An astrological prediction for the year 1618, which was addressed by Gioanni Bartolini to the Cardinal of Santa Susanna, Scipione Cobelluzzi, is preserved in another manuscript at the Vatican. It is written in Italian and calculated for the meridian of Rome according to the observations of Tycho Brahe. The four seasons of the year are taken up in turn, beginning with winter, which is to open on December 22, 1617, at 22.27 and 23 seconds, and with an astrological figure for the moment when each season opens. Prediction is limited to the weather, which is noted for each month, adding changes dependent upon the fixed stars, and to agriculture, crops and vintages, navigation—including days unfavorable for sailing, sickness and medicine, and such astronomical occurrences as eclipses. Bartolini thus keeps roughly within the limitations fixed by the Bull against astrology of Sixtus V in 1586.
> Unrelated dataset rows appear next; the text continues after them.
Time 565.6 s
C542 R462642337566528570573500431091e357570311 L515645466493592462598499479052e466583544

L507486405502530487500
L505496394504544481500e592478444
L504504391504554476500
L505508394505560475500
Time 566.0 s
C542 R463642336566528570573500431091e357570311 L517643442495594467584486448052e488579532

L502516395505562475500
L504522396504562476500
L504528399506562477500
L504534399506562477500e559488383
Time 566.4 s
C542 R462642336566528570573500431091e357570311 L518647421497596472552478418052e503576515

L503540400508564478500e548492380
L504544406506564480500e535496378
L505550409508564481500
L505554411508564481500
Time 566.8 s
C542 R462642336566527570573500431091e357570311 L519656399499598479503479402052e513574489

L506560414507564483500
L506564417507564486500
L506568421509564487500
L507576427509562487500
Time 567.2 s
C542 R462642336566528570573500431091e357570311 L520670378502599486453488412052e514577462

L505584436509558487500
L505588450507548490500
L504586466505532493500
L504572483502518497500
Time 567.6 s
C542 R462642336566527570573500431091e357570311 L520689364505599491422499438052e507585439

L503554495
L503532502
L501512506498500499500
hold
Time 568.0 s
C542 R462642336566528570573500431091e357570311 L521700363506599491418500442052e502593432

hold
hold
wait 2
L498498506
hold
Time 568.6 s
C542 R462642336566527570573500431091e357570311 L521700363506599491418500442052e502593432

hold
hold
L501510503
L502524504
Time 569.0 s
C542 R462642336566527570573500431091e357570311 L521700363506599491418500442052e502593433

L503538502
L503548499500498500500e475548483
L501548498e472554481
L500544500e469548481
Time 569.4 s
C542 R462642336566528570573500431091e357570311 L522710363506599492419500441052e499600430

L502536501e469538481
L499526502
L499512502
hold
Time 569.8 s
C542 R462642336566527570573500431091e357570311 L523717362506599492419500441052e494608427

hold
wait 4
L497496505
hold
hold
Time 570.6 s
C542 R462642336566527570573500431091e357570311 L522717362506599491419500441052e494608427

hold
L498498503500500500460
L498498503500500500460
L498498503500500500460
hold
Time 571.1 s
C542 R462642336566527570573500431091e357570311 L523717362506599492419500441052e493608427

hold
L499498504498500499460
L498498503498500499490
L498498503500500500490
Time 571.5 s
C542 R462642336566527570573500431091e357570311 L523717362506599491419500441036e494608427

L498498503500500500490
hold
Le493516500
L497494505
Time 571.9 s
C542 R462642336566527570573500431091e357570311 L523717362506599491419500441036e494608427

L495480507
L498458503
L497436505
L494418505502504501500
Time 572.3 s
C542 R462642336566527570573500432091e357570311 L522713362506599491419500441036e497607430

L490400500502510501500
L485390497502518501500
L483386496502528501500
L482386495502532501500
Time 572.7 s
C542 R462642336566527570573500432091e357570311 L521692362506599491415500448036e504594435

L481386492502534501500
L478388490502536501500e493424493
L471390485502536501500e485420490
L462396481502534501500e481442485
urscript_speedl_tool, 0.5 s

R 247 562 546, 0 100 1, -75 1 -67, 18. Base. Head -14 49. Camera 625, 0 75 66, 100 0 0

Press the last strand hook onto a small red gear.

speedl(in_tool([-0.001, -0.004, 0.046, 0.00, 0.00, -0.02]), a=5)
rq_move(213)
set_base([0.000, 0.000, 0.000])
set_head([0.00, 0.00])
Giovanni Autonio Giuffi of Palermo dedicated "these my astrological lucubrations concerning eclipses" in March 1621. They appeared in print at Naples in 1623. The work purports, according to its full title, to discuss what should be considered in the prognostication of eclipses, when they begin to produce their effects, how long they will last, and when their influence will be at its height. How to find the lord or dispositor of the eclipse, in what lands and provinces its effects will occur, and in what sort of things, and if it will be good or bad? And what it signifies in each sign and house, "and some other points worthy of consideration." Ptolemy and Haly are much cited. Each planet is taken up for each sign of the zodiac and what it signifies when lord thereof. Many ills follow, when there is both a solar and a lunar eclipse in one month, especially in those places for which they have especial significance. The work is accompanied by Tables. At its close Giuffi refers to the Bull of Sixtus V against astrology and explains that he is writing only for physicians, sailors and farmers and so is not violating it.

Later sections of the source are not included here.